By Angela Woodall and Harry Harris
Inside the Bay Area
OAKLAND, Calif. — Raids conducted by Oakland police netted nearly 7,000 marijuana plants and two suspects in little over 24 hours.
Officers who raided an East Oakland house Monday discovered an indoor marijuana farm with more than 4,475 plants filling every room of an elegant two-story home, authorities said Tuesday.
Officers responded about 4:30 p.m. Monday to the home at 10320 Pearmain St. after a neighbor called police to check about a resident’s well-being, Lt. Kenny Whitman said.
Police saw two huge bags of marijuana seeds in plain view, Whitman said.
Then they looked inside the house.
“It was unbelievable,” Whitman said. “The entire house upstairs and downstairs was laden with plants, including the bathrooms and kitchen.

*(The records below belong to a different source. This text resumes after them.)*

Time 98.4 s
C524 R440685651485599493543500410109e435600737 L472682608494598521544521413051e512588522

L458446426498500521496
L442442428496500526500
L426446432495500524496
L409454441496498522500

Literally there was no place inside for anyone to live.”
The growing system was “the most elaborate system I’ve seen in 25 years,” he added.

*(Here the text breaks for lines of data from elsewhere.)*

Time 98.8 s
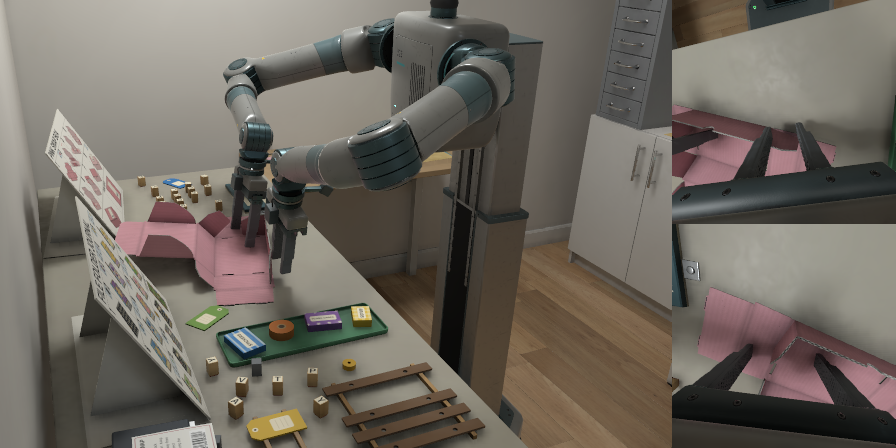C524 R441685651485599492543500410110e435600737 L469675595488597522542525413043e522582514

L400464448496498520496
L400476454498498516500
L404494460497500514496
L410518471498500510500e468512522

There was no furniture in the new, spacious 2,700-square-foot, two-story house that looks out of place in the industrial area.
The entire house was devoted to marijuana-growing, Whitman said, adding that neighbors reported seeing people at the house only about once monthly.
Windows were sheet-rocked, electricity was bypassed for growing purposes and there was a sophisticated ventilation system inside, said Special Agent Casey McEnry, spokeswoman for the San Francisco branch of the federal Drug Enforcement Administration.
Federal agents arrived on the scene because an Oakland officer called in to the raid was assigned to the DEA task force.
“We assist in dismantling something that large,” McEnry said.
Agents estimated the value of the plants at $3.5 million. No arrests were made and the investigation is continuing, McEnry said.
Agents seized a Mercedes Benz parked in the driveway and are still trying to determine the identity of the homeowner.
Federal agents were on their way Tuesday night to Oakland for a second time in as many days when police at 7:50 p.m. seized about 2,000 marijuana plants from a West Oakland indoor pot farm. They took two suspects into custody.
Police found marijuana plants growing in every room of every floor of the small warehouse space in West Oakland, Whitman said.
The warehouse was disguised as a photography studio, he said.
The Crime Reduction Team arrived and kicked in the door of the building, Whitman said. There police, after being called in by Officer James Fisher, found an eleborate setup of plants being grown, he said.
The setup was very similar to the earlier seizure in East Oakland -- not 24 hours earlier,” Whitman said.